Masculine Defaults via Gendered Discourse in Podcasts and Large Language Models
Maria Teleki, Xiangjue Dong, Haoran Liu, James Caverlee
TL;DR
This work investigates masculine defaults in discourse by analyzing podcasts and Large Language Models. It introduces the Gendered Discourse Correlation Framework ($GDCF$) to automatically discover gendered discourse words from spoken content and the Discourse Word-Embedding Association Test ($D-WEAT$) to quantify their bias in LLM embeddings. Using 15,117 Spotify podcast episodes, the study shows masculine discourse words correlate with domains that reward masculine traits (e.g., business and technology/politics) and that LLM embeddings encode these words with greater stability, signaling a representational harm and a masculine default.
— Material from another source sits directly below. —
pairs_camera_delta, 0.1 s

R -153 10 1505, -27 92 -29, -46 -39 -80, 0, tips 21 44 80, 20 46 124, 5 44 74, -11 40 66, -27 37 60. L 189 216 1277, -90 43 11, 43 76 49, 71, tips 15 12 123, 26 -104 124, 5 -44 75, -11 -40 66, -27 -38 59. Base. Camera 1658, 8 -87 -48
The authors provide data, code, and methodological tools to audit and potentially mitigate discourse-based gender bias in downstream systems, with implications for policy, ethics, and responsible AI deployment.
Abstract
Masculine defaults are widely recognized as a significant type of gender bias, but they are often unseen as they are under-researched. Masculine defaults involve three key parts: (i) the cultural context, (ii) the masculine characteristics or behaviors, and (iii) the reward for, or simply acceptance of, those masculine characteristics or behaviors. In this work, we study discourse-based masculine defaults, and propose a twofold framework for (i) the large-scale discovery and analysis of gendered discourse words in spoken content via our Gendered Discourse Correlation Framework (GDCF); and (ii) the measurement of the gender bias associated with these gendered discourse words in LLMs via our Discourse Word-Embedding Association Test (D-WEAT). We focus our study on podcasts, a popular and growing form of social media, analyzing 15,117 podcast episodes. We analyze correlations between gender and discourse words -- discovered via LDA and BERTopic -- to automatically form gendered discourse word lists. We then study the prevalence of these gendered discourse words in domain-specific contexts, and find that gendered discourse-based masculine defaults exist in the domains of business, technology/politics, and video games. Next, we study the representation of these gendered discourse words from a state-of-the-art LLM embedding model from OpenAI, and find that the masculine discourse words have a more stable and robust representation than the feminine discourse words, which may result in better system performance on downstream tasks for men. Hence, men are rewarded for their discourse patterns with better system performance by one of the state-of-the-art language models -- and this embedding disparity is a representational harm and a masculine default.